Israel and the US Pentagon have both subsequently claimed that a terrorist organization was behind the explosion, which was first attributed to an Israeli attack.

The act simply serves to exacerbate the already unstable situation in the area, and Iran has already urged Islamic oil exporters to implement an oil embargo on Israel in light of the ongoing hostilities. Israel imports a bit more than 200Mbbls/d of oil, with the two biggest suppliers being Kazakhstan and Azerbaijan at the moment.

“If we were to see a disruption to these flows, given the relatively small volumes, Israel should be able to quite easily find alternatives”, ING commodities analysts said in a note.

Since the Russia-Ukraine war, the oil market has shown fairly effectively how trade flows may adapt to trade constraints, according to analysts. In related news, the Energy Information Administration (EIA) reported on Thursday that US commercial crude oil stocks dropped by 1.1% during the week ending October 13.

Contrary to the American Petroleum Institute’s prediction of a drop of about 4.4 million barrels, inventories decreased by about 4.5 million barrels to 419.7 million barrels. The information showed that last week’s strategic petroleum reserves, which are not included in commercial crude supplies, were steady at 351.3 million barrels.

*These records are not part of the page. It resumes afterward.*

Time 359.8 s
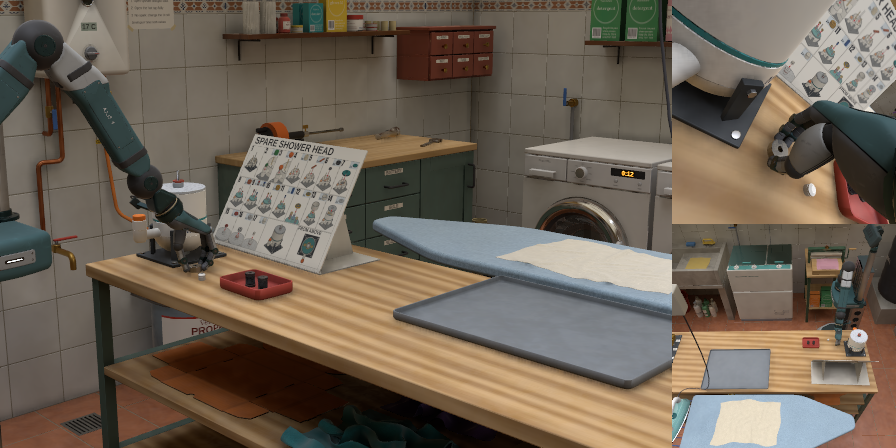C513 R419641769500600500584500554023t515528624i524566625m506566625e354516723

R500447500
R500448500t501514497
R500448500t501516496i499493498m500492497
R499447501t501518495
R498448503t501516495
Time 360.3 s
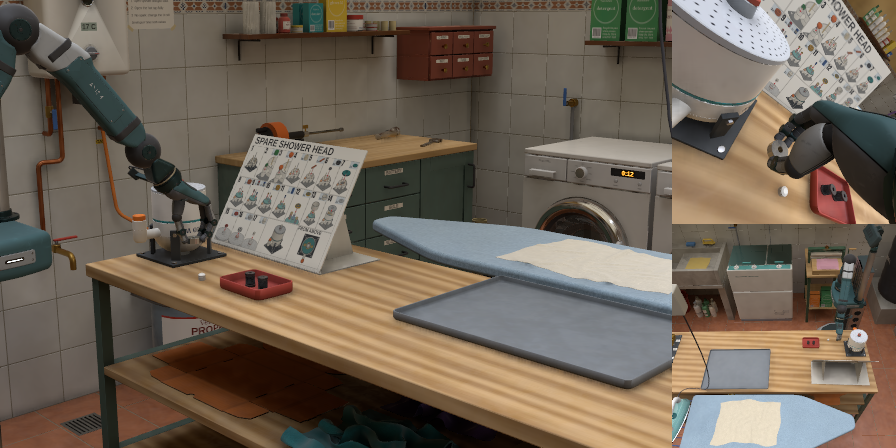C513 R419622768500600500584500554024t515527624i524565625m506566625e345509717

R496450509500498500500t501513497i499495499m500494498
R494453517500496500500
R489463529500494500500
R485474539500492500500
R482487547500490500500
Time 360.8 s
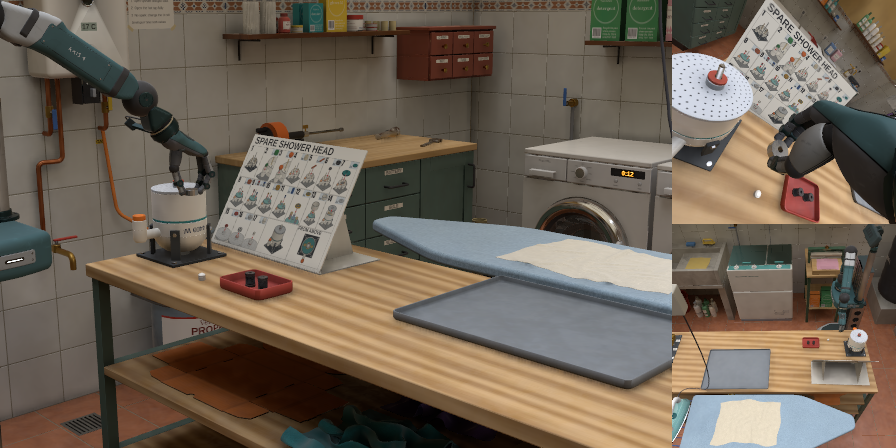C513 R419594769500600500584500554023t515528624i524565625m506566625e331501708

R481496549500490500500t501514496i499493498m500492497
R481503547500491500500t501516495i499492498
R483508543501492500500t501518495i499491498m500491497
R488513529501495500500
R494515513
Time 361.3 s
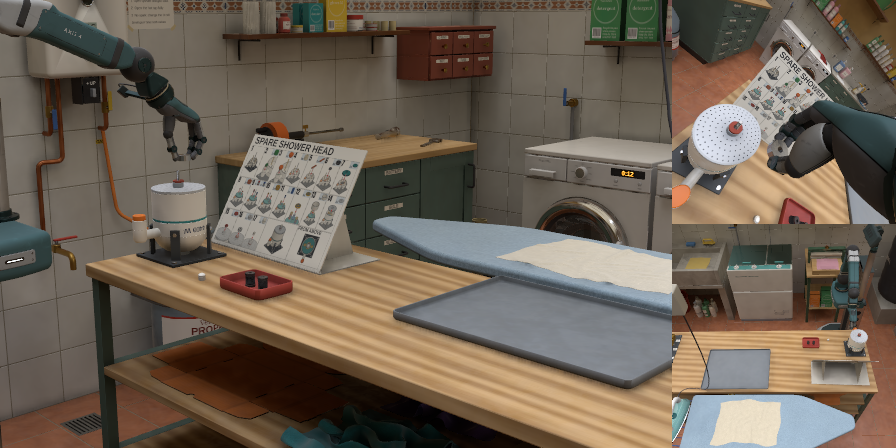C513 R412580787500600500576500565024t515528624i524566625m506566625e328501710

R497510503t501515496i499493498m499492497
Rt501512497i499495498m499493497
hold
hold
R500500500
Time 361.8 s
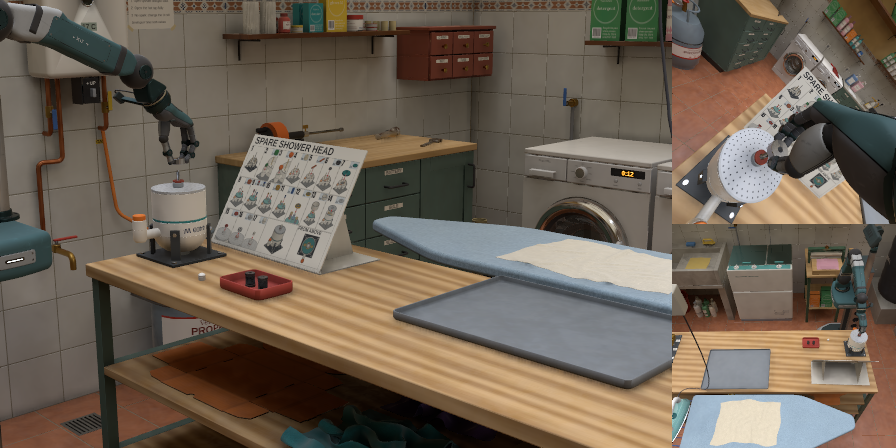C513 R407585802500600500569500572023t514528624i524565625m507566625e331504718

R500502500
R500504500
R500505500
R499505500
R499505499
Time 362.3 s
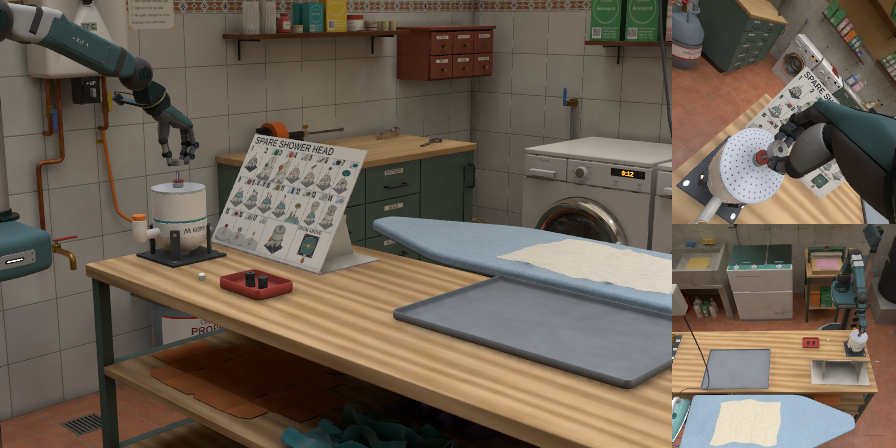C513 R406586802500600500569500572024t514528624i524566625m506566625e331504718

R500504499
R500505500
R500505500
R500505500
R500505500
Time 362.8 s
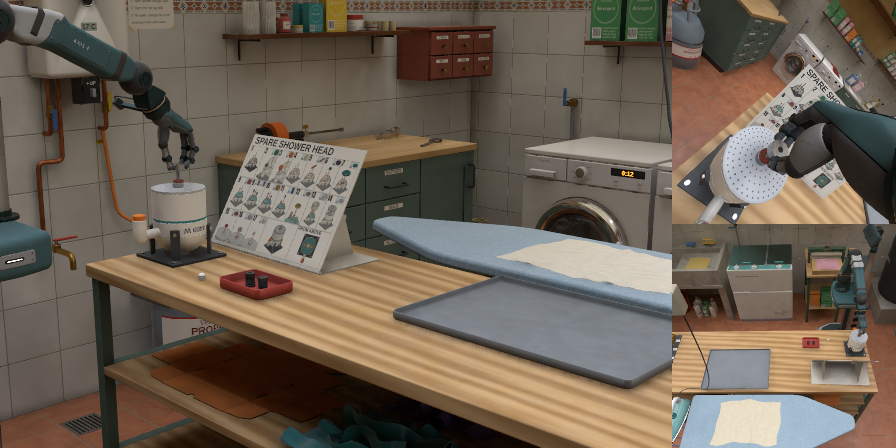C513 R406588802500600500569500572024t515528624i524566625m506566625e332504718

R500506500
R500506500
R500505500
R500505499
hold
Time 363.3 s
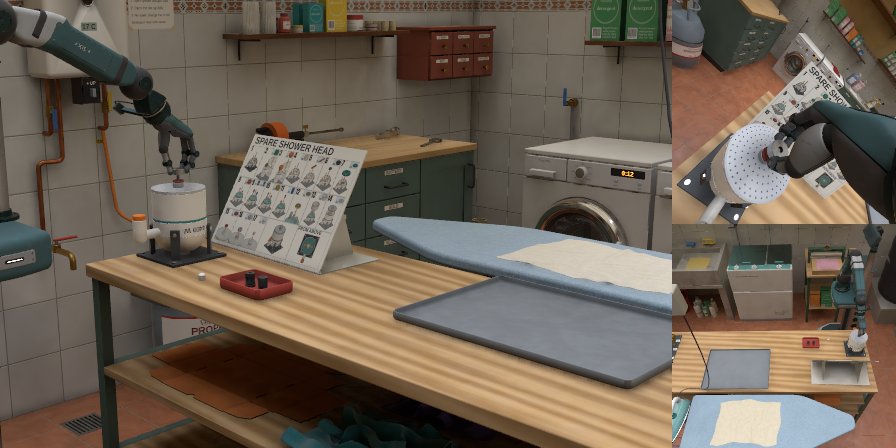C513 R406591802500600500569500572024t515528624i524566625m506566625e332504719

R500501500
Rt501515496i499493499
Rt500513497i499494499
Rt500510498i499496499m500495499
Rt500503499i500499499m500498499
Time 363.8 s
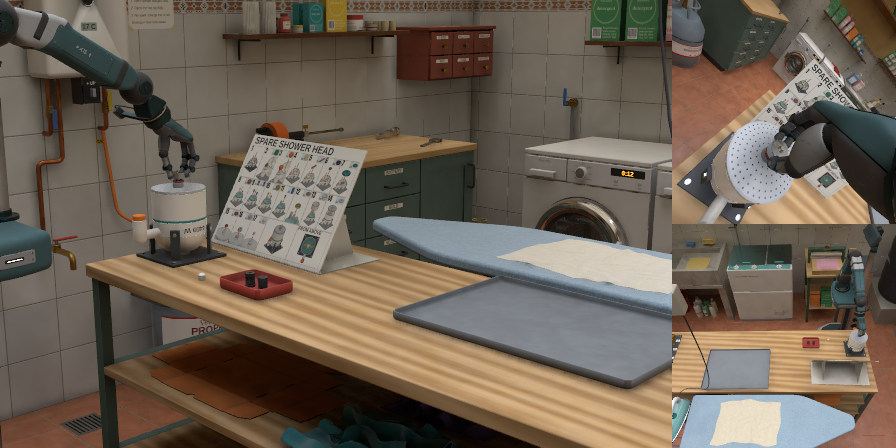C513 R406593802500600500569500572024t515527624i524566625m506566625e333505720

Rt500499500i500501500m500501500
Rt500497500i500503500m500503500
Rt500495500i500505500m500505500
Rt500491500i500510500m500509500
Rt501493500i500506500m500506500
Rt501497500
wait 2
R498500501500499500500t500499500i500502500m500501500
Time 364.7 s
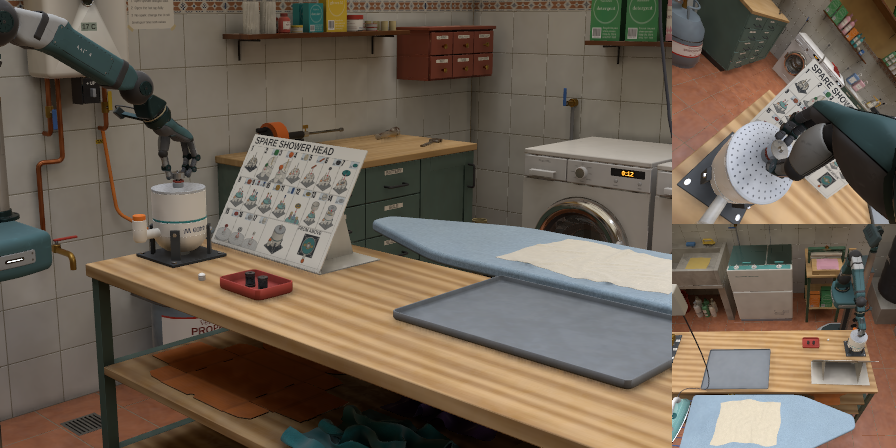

Over the same time period, gasoline stocks decreased by around 2.4 million barrels to 223.3 million barrels. According to EIA statistics, US crude oil output fell by 1,000 barrels per day (bpd) to around 13.6 million bpd during the week ending Oct. 13.
US crude oil imports also fell by 387,000 bpd to about 5.94 million bpd over the same period, while crude oil exports surged by 2.23 million bpd to approximately 5.3 million bpd.

In the Short-Term Energy Outlook (STEO) released on Oct. 11, the EIA predicted that crude oil output in the country would reach an average of 12.92 million bpd this year. Next year, crude oil output in the country is expected to reach 13.12 million bpd.

Chinese macro data released yesterday came in stronger than expected, whilst the oil numbers were also supportive with refineries in China processing a record 15.5MMbbls/d of crude oil over the September.

In addition, domestic demand remains robust coming in at around 15.2MMbbls/d, up 3% month on month and 5% higher year on year. Given these stronger numbers, domestic crude oil inventories fell at a rate of around 200Mbbls/d last month.